2 Red Cross Workers Released In Gaza

An undated, but recent photo of Gianmarco Onorato, one of the two Italian Red Cross workers kidnapped and later released in the Gaza Strip on Tuesday, Nov. 21, 2006. AP

Two Italian Red Cross workers kidnapped at gunpoint in Gaza Tuesday afternoon were released shortly after midnight, Palestinian security officials said.

The kidnappings prompted the aid group to suspend all of its operations in Gaza as a security precaution.

The was no immediate word on the identity of the kidnappers, whose actions were the latest in a string of abductions of foreigners in the lawless area.

The security officials, speaking on condition of anonymity because they were not authorized to talk with reporters, said the releases came without meeting any demands of the abductors.

The Popular Resistance Committees, a Hamas-linked militant group, claimed that it had negotiated the men's release. A spokesman for the group, identifying himself as Abu Mujahid, said Tuesday night that the two had been handed over unharmed to a senior official from President Mahmoud Abbas's Fatah party.

Claudio Moroni, 36, and Gianmarco Onorato, 63, were abducted in Deir el-Balah in central Gaza after their car was stopped by gunmen, the Red Cross said.

The kidnapping of the two men sparked an intensive effort to free them, with Palestinian security forces trying to track them down and Red Cross officials and Italian leaders calling for their release.

In Rome, Italian Foreign Minister Massimo D'Alema said he had given orders to "activate all possible channels" to obtain the release of the two men, and had taken some "personal initiatives" in that direction. He did not elaborate.

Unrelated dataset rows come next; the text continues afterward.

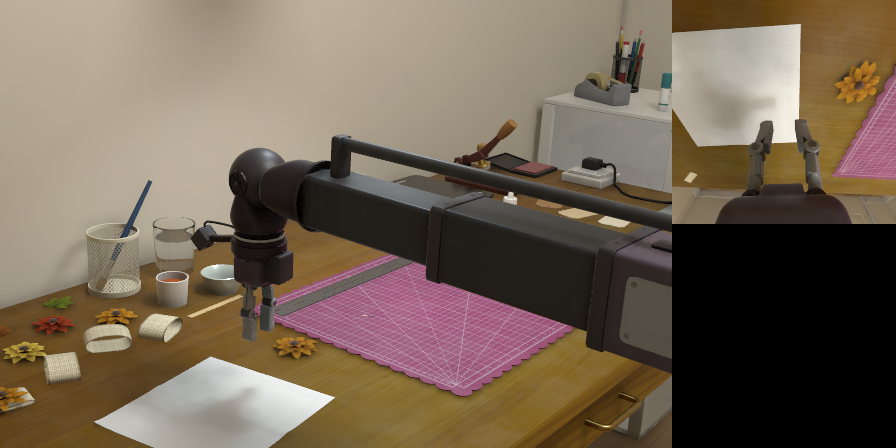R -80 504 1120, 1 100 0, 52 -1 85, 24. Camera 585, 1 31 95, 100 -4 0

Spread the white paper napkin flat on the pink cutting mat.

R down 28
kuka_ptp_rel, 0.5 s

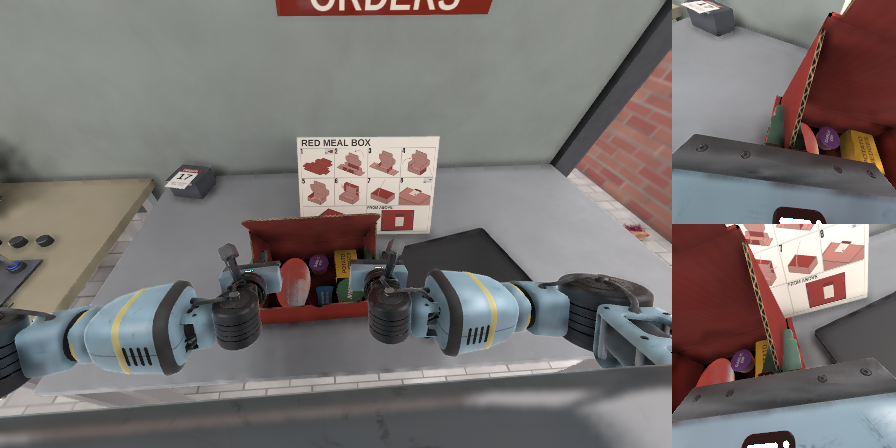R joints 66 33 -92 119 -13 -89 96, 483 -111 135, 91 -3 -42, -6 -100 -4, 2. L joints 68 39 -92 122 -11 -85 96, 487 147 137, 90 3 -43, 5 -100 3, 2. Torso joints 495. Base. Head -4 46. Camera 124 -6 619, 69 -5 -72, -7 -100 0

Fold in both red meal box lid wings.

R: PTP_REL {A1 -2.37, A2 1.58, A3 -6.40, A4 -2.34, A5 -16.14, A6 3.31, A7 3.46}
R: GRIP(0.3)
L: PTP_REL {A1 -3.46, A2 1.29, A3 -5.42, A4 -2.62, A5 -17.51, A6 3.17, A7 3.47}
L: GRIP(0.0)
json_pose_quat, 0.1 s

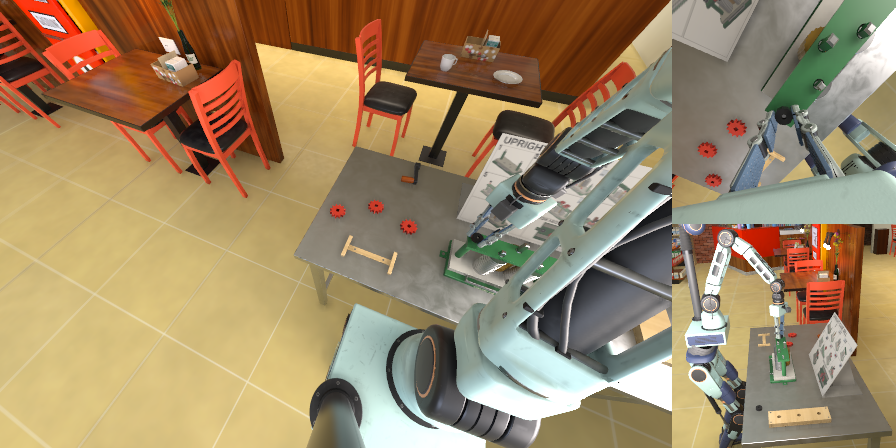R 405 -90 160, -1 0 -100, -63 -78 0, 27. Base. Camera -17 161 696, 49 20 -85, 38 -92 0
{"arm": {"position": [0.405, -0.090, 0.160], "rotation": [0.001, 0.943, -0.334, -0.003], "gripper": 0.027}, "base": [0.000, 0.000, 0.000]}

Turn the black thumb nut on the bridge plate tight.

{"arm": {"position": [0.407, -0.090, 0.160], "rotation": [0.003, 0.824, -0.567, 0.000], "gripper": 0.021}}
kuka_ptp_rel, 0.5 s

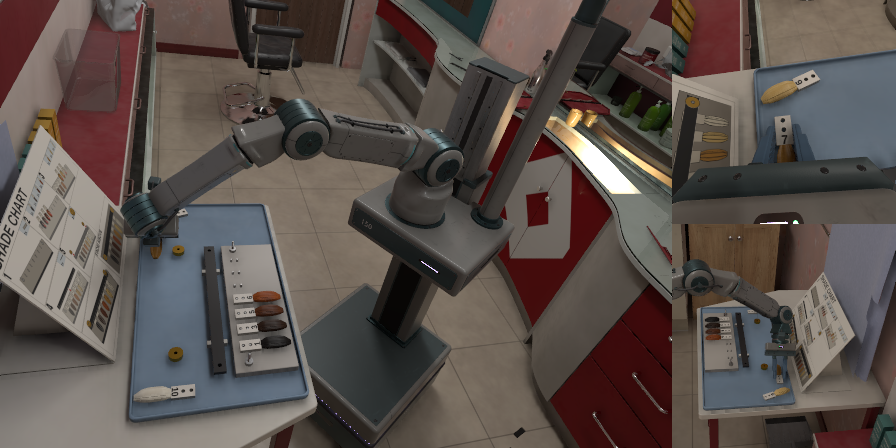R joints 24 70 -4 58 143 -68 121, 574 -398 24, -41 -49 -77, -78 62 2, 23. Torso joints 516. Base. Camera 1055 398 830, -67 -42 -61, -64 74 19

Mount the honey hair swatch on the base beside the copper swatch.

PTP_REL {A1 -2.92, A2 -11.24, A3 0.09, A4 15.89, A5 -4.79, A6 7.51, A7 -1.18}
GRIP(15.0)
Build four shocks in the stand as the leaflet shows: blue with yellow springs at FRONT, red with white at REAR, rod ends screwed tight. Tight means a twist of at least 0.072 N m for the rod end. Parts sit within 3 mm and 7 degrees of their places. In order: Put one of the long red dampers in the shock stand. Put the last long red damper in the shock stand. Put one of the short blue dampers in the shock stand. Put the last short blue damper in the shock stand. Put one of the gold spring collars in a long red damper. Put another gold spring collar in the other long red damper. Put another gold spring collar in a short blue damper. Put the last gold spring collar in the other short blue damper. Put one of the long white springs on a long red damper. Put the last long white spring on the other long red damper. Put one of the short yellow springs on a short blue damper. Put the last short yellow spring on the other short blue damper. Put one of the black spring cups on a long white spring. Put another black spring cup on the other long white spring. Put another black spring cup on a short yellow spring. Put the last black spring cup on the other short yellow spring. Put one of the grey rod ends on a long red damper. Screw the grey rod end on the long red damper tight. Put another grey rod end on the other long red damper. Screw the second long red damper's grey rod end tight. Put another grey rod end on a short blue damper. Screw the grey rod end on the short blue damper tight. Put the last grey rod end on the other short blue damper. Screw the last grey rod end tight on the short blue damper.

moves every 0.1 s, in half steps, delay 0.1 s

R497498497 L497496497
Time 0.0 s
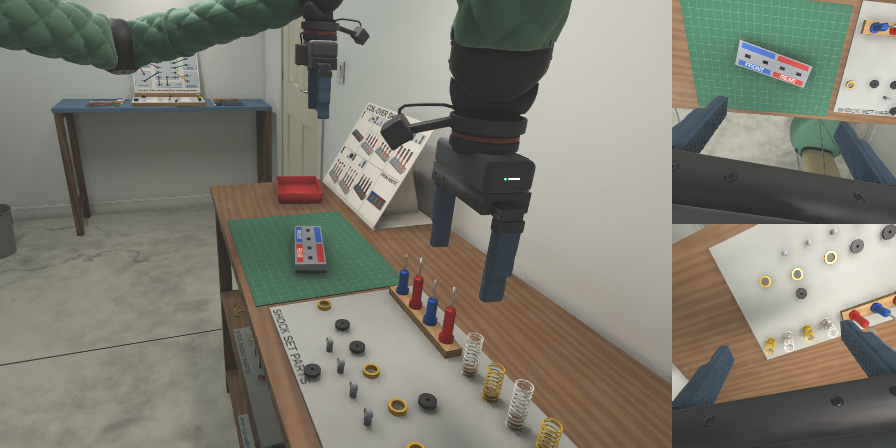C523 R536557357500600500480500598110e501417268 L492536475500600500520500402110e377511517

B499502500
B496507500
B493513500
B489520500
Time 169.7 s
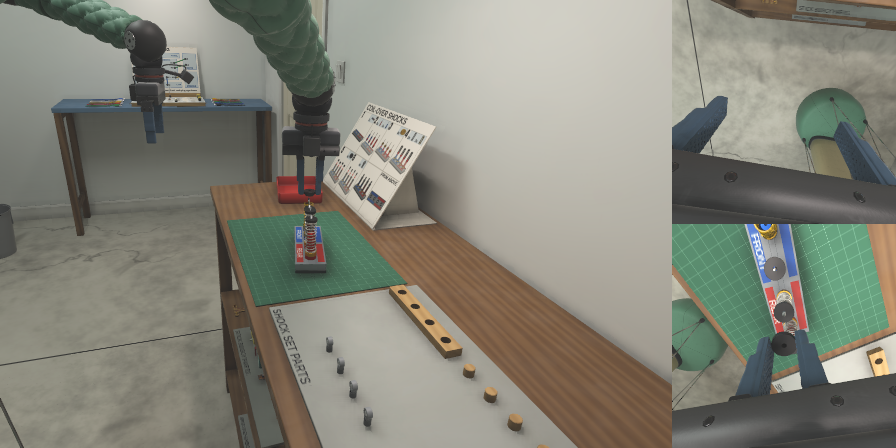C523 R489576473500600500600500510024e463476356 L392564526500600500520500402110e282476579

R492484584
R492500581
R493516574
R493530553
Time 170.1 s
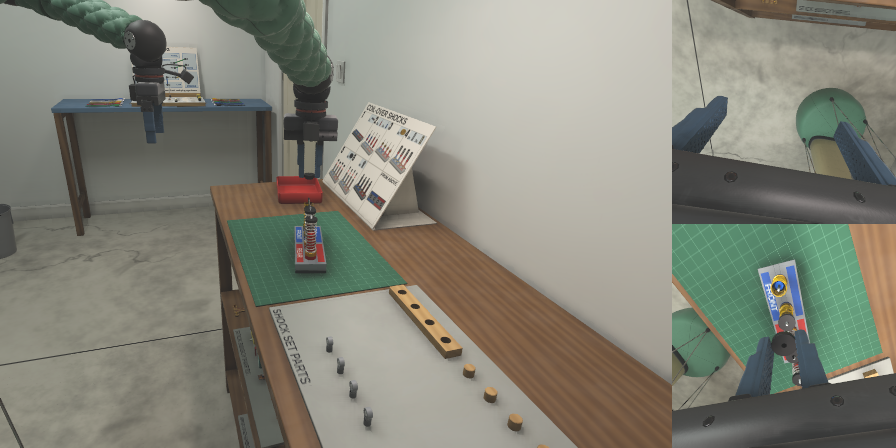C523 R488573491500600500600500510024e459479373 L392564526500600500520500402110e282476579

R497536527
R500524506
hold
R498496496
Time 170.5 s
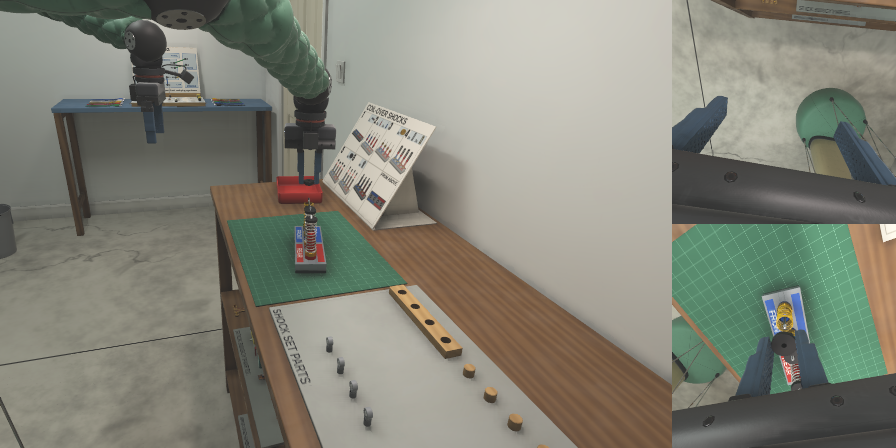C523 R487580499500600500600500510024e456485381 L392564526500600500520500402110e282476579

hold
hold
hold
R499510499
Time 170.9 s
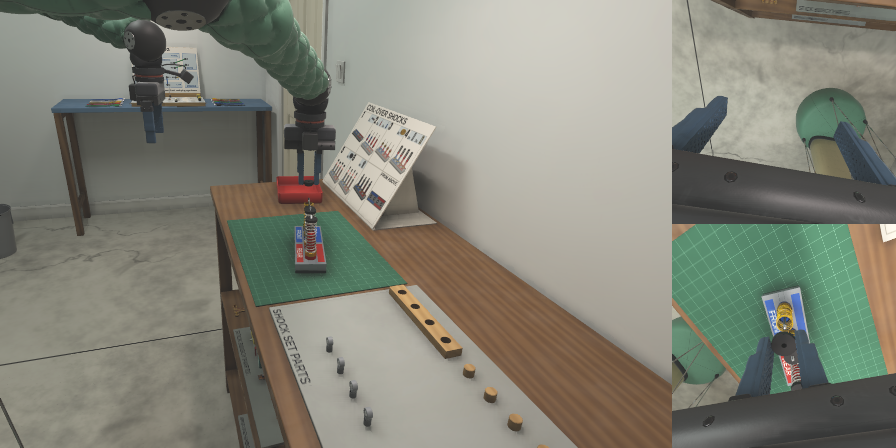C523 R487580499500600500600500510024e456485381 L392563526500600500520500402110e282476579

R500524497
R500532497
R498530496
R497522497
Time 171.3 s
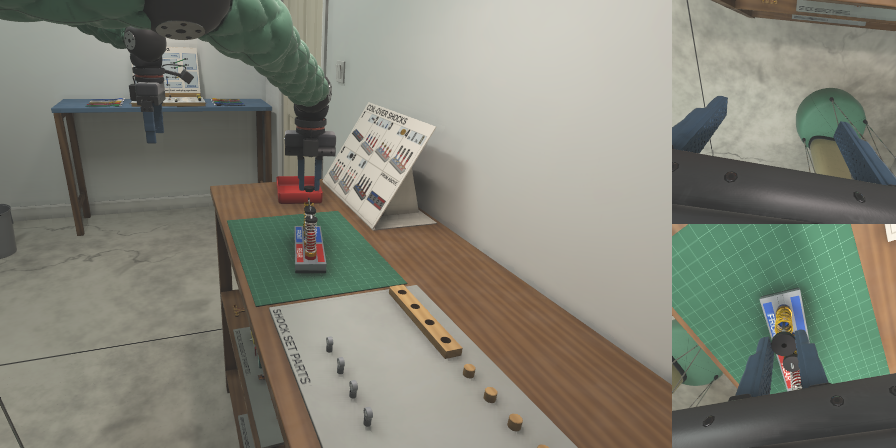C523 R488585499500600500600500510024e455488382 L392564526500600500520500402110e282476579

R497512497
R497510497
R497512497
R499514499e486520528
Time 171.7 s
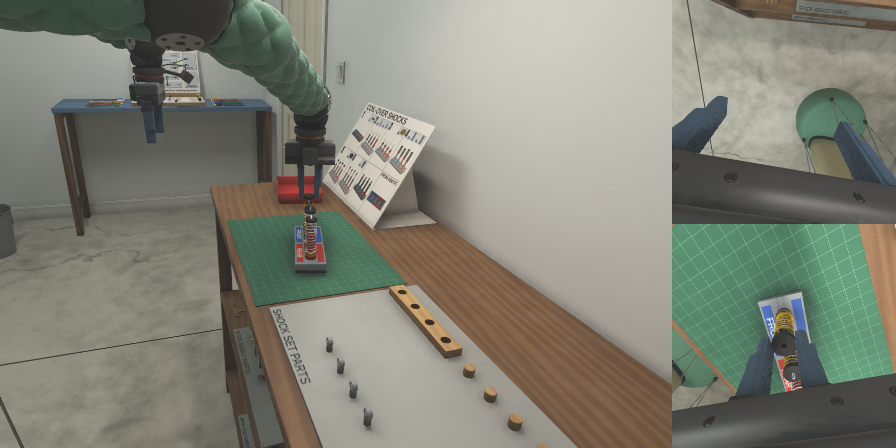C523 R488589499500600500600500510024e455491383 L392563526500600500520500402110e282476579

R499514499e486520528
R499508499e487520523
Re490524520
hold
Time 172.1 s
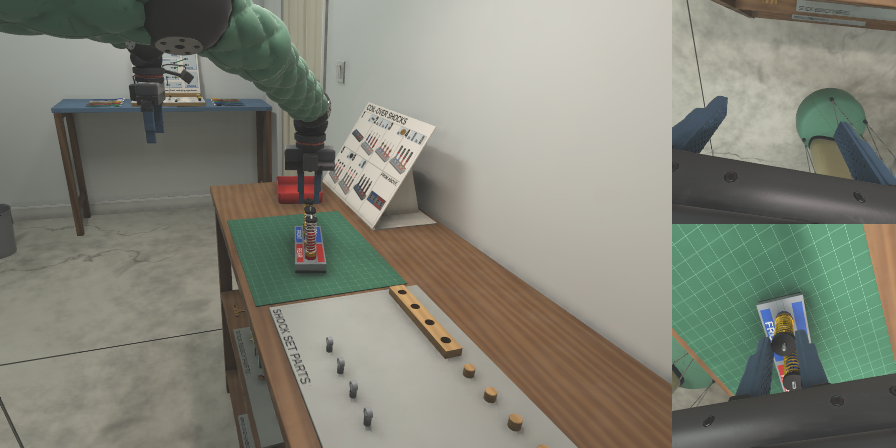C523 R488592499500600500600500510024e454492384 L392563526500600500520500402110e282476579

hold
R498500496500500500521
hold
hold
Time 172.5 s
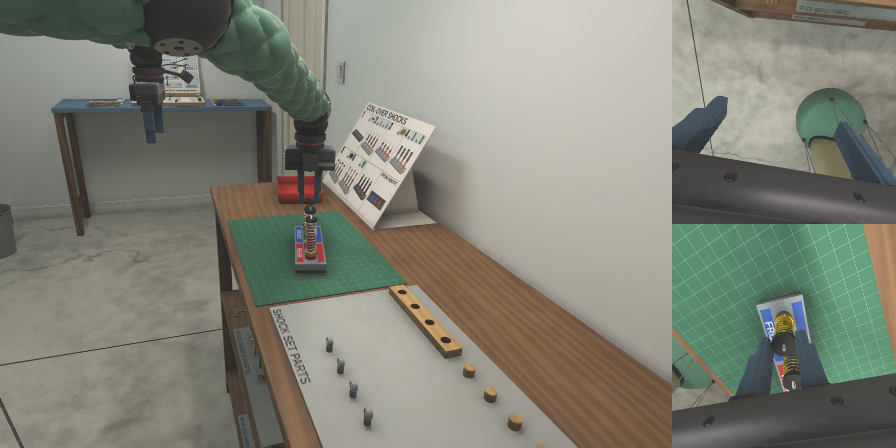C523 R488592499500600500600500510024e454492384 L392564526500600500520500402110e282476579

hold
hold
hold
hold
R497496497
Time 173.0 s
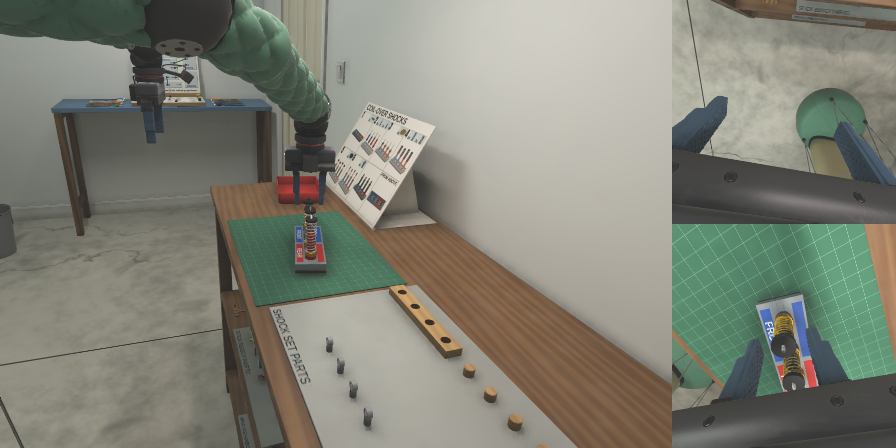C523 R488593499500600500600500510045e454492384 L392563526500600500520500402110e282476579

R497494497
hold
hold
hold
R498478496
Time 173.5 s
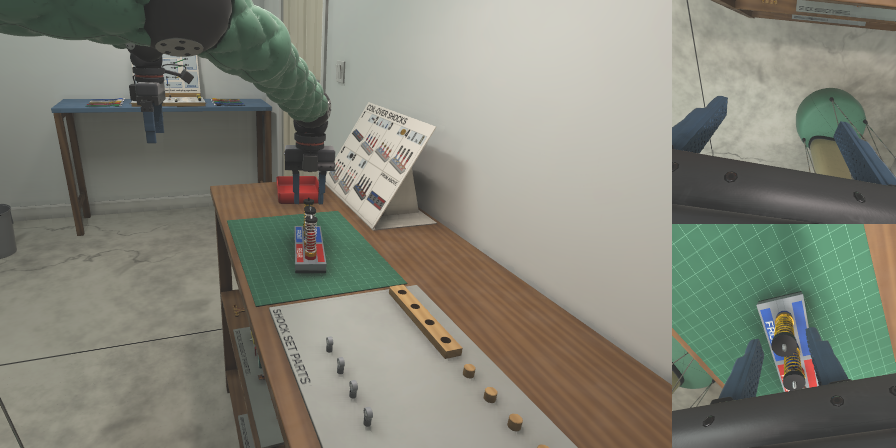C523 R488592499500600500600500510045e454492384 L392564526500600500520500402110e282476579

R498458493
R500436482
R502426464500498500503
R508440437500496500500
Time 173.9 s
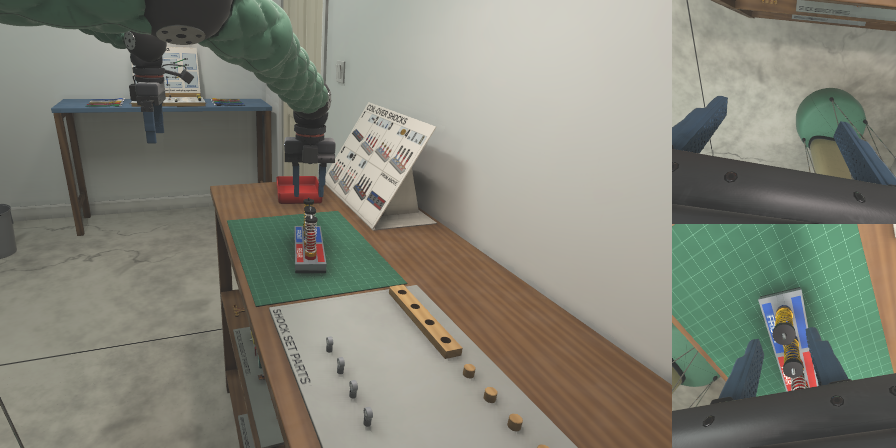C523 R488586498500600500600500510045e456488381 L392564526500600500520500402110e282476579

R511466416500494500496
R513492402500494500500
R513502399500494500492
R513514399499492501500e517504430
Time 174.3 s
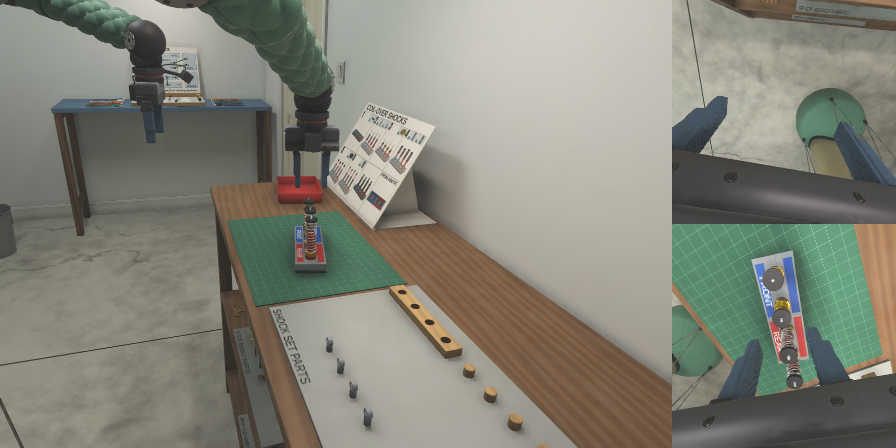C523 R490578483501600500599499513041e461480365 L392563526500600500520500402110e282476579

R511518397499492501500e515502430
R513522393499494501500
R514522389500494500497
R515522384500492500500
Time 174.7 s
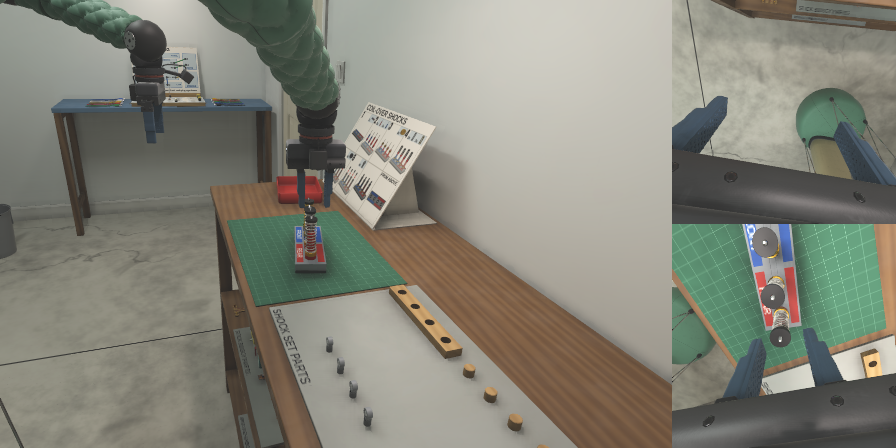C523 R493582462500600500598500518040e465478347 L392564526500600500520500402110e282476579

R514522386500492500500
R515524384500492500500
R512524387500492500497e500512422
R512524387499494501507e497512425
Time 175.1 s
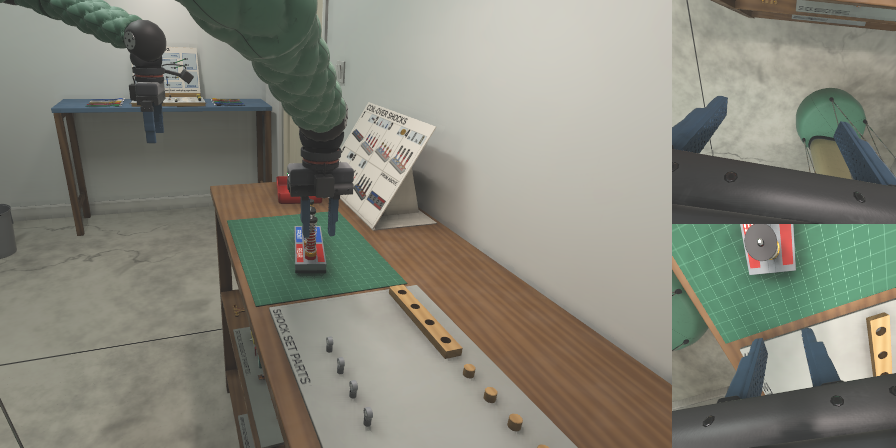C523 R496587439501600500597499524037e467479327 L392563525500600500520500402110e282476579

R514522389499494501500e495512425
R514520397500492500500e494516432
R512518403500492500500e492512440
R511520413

The incident also led the Red Cross to take the drastic step of suspending its activities in the poverty-stricken coastal territory. Iyad Nasr, a spokesman for the Red Cross's Gaza office, said the organization had ceased all field operations and would intervene only "in matters of life and death." Workers were ordered to stay in their offices because of fears for their safety, he said.

Over the past two years, there has been a rash of kidnappings of foreign aid workers and journalists in Gaza, usually by groups or families pressing the government for money or job guarantees. In most cases, the hostages were quickly released. None have been seriously harmed.